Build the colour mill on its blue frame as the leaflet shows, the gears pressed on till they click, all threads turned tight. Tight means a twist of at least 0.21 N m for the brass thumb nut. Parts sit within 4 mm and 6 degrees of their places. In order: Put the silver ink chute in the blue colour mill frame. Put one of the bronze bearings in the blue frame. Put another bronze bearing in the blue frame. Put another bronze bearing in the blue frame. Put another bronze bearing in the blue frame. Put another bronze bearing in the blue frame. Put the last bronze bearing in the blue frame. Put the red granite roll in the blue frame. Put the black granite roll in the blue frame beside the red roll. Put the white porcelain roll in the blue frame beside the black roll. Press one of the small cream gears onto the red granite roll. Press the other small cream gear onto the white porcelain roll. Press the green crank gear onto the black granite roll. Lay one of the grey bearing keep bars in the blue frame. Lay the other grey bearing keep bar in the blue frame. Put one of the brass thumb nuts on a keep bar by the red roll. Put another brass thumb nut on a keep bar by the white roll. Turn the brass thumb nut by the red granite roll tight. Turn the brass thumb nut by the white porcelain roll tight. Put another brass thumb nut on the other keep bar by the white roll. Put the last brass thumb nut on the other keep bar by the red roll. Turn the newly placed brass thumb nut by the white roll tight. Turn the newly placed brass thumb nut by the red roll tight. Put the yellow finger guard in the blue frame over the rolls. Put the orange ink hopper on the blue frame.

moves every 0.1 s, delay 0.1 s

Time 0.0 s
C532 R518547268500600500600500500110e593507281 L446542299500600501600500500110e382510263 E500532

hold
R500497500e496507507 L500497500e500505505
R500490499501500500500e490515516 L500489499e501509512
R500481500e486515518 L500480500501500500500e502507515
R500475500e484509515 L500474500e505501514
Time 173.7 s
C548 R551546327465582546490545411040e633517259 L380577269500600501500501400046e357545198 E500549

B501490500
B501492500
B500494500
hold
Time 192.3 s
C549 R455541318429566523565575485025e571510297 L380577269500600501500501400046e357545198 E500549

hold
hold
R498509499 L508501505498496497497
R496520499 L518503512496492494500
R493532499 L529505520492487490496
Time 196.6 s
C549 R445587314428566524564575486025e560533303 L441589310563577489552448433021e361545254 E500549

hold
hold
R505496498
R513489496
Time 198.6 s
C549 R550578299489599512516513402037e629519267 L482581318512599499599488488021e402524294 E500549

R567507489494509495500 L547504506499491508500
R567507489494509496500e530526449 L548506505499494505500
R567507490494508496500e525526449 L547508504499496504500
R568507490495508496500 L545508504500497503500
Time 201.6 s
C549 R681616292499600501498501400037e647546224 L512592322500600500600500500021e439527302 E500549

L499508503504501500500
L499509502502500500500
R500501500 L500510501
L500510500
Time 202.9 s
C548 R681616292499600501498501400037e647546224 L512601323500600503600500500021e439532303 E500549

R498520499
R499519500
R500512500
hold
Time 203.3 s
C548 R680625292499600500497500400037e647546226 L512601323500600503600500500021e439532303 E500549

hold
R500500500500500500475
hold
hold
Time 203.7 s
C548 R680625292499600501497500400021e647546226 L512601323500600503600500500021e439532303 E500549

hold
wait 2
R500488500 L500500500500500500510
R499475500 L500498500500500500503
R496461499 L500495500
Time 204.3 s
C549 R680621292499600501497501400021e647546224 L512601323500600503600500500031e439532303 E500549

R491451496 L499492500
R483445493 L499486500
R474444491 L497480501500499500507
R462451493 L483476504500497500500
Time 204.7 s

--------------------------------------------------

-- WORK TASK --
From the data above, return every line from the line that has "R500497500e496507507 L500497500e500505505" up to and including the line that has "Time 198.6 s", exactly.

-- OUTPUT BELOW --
R500497500e496507507 L500497500e500505505
R500490499501500500500e490515516 L500489499e501509512
R500481500e486515518 L500480500501500500500e502507515
R500475500e484509515 L500474500e505501514
Time 173.7 s
C548 R551546327465582546490545411040e633517259 L380577269500600501500501400046e357545198 E500549

B501490500
B501492500
B500494500
hold
Time 192.3 s
C549 R455541318429566523565575485025e571510297 L380577269500600501500501400046e357545198 E500549

hold
hold
R498509499 L508501505498496497497
R496520499 L518503512496492494500
R493532499 L529505520492487490496
Time 196.6 s
C549 R445587314428566524564575486025e560533303 L441589310563577489552448433021e361545254 E500549

hold
hold
R505496498
R513489496
Time 198.6 s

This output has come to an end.